C’est la raison pour laquelle, dans cette phase, et fort de cette relation forgée en amont, clients et fournisseurs doivent reposer sans cesse la question de l’optimisation de la valeur, de la prise en compte de nouvelles contraintes ou opportunités de la part du métier ou du fournisseur.
Cet ajustement permanente permet d’entretenir la relation dans le sens de la valeur et donc de rester orienter vers les bénéfices pour le client.
C’est un beau voyage
Il est important de noter que le client va, quoi qu’il en soit, effectuer ce parcours de maturité dans son idée / son attente de service.
Malheureusement le risque est grand qu’il le fasse avec son écosystème de pairs, partenaires et qu’il revienne vers son fournisseur interne très en aval de la réflexion avec une solution déjà très construire et un engagement vis-à-vis de ses partenaires qui verrouille la mise en œuvre.

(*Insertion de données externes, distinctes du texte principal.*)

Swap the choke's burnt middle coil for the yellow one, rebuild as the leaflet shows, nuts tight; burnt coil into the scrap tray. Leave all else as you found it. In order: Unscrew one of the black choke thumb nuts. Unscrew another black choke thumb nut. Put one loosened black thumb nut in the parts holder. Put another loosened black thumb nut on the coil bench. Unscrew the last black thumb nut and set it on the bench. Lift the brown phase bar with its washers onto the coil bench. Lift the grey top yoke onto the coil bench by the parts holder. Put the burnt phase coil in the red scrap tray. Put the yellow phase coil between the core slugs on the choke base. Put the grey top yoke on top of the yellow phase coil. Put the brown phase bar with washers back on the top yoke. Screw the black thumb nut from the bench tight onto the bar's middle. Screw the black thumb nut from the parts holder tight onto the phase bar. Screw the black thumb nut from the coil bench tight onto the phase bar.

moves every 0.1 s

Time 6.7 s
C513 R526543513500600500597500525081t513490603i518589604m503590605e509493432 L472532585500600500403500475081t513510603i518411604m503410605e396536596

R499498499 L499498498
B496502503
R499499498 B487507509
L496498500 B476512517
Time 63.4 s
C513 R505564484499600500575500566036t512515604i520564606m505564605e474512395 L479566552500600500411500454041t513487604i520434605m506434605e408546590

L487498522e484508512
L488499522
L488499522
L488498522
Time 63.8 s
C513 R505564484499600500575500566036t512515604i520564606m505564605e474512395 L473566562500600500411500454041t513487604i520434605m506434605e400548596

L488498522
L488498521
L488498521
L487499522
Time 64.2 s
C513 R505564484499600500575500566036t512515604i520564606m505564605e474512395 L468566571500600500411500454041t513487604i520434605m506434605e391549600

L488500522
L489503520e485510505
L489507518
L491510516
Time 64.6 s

Pour être présent en amont de ce processus de maturation, il faut systématiser une approche client pro-active avec l’intention de l’étonner en lui faisant découvrir et en expérimentant avec lui des outils, des méthodes ou des pratiques qui pourraient lui simplifier la vie ou améliorer son business.
C’est ainsi que les idées se plantent dans la tête des décideurs et qu’elles produisent la valeurs au travers d’une solution interne partagée et pertinente pour tous.
Commencez le voyage, allez au devant de vos clients et commencez par les étonnez !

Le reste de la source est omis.